Plugins and Token Count #7200

jamesmkfoo23 · 2024-07-11T06:20:39Z

jamesmkfoo23
Jul 11, 2024

Is my understand correct that the more plugins are loaded to Kernel, the more prompt tokens would be required for planner to decide on the plugin?

Is this very much the same that when that many functions are loaded to available tools (eg: 10 functions) ? or does the prompt tokens only consist of called functions (eg: 2) during the chat completion invocation?

Answered by stephentoub

Jul 11, 2024

Is my understand correct that the more plugins are loaded to Kernel, the more prompt tokens would be required for planner to decide on the plugin?

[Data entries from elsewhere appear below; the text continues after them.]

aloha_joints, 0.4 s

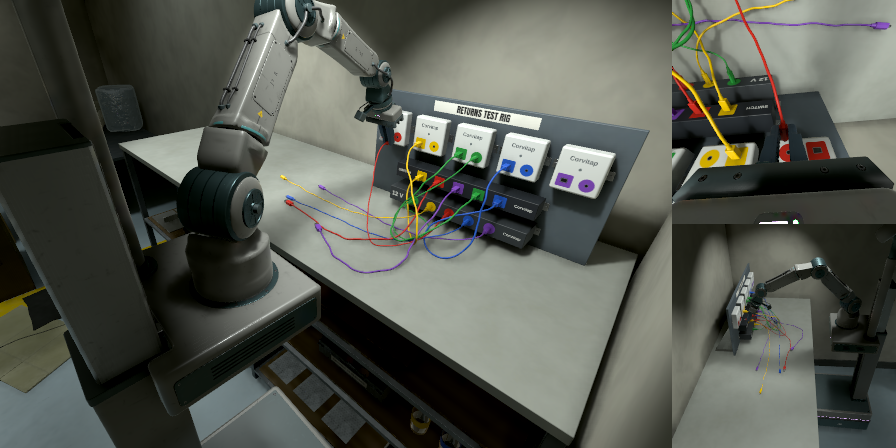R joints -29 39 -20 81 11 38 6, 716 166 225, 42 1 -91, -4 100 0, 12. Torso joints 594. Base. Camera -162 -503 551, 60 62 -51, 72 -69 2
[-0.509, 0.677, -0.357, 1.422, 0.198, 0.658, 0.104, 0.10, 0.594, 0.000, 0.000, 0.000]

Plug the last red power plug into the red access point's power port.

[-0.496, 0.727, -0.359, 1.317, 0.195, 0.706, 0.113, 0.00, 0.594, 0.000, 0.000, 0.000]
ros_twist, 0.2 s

Yes. Every time you send a request to the service with function calling enabled, a description of each function needs to be included in the request, so the more functions there are and the longer the description of each, the more prompt tokens will be consumed.

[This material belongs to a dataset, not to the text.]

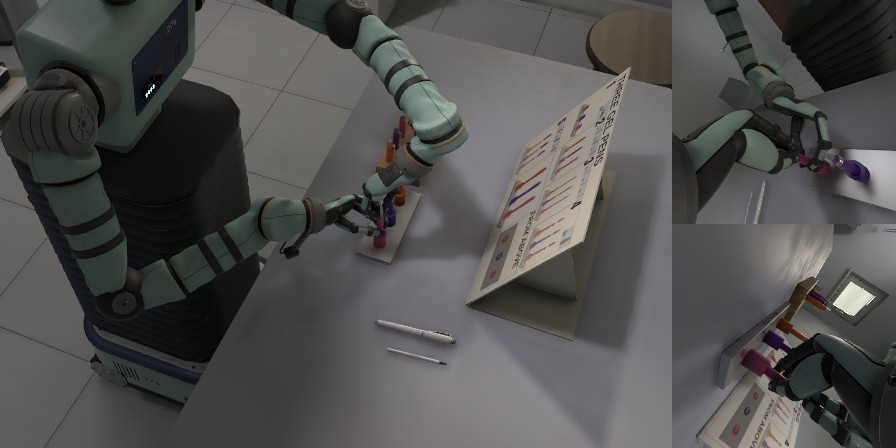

This is one of the reasons it's a good idea to try to partition your plugins/functions per use, such that you only send with a given request/prompt the relevant functions. Another important reason is, in general with today's models, you'll get better planning out of them if you limit t…

View full answer

jamesmkfoo23 · 2024-07-11T11:13:43Z

jamesmkfoo23
Jul 11, 2024
Author

I have this Plugin list and triggered 2 conversations:

A) Time - get current time
B) Lights - Turn lights on
C) RAGSearch - Search for answers

Conversation 1:
Query 1) Use time function (A) - prompt_tokens=492, completion_tokens=33, total_tokens=525

    **_[ breakdown]_**
     {'finish_reason':'tool_calls','prompt_tokens': 228, 'completion_tokens': 12,'total_tokens': 240}
     {'finish_reason':'stop','prompt_tokens': 264, 'completion_tokens': 21,'total_tokens': 285}

Query 2) Use RAG Search (B) - prompt_tokens=3013, completion_tokens=215, total_tokens=3228 (Breakdown Q2 + Q1 Total)

    **_[ breakdown]_**
     {'finish_reason':'tool_calls','prompt_tokens': 324, 'completion_tokens': 21,'total_tokens': 345}
     {'finish_reason':'stop','prompt_tokens': 2197, 'completion_tokens': 161,'total_tokens': 2358}

Query 3) Use RAG Search (B) - prompt_tokens=9972, completion_tokens=433, total_tokens=10405 (Breakdown Q3 + Q2 Total)

    **_[ breakdown]_**
     {'finish_reason':'tool_calls','prompt_tokens': 2535, 'completion_tokens': 20,'total_tokens': 2555}
     {'finish_reason':'stop','prompt_tokens': 4424, 'completion_tokens': 198,'total_tokens': 4622}

Conversation 2: Query1) below is exactly the same as Query 3) from Conversation #1
Query 1) Use RAG Search (B) - prompt_tokens=2347, completion_tokens=201, total_tokens=2548

    **_[ breakdown]_**
     {'finish_reason':'tool_calls','prompt_tokens': 228, 'completion_tokens': 21,'total_tokens': 249}
     {'finish_reason':'stop','prompt_tokens': 2119, 'completion_tokens': 180,'total_tokens': 2299}

My observation when comparing Conv 2) Q1 with Conv 1) Q3, from Q3 breakdown it seems to be bloated, which i can only guess due to the retrieval function RAG results from Conv 1) Q2.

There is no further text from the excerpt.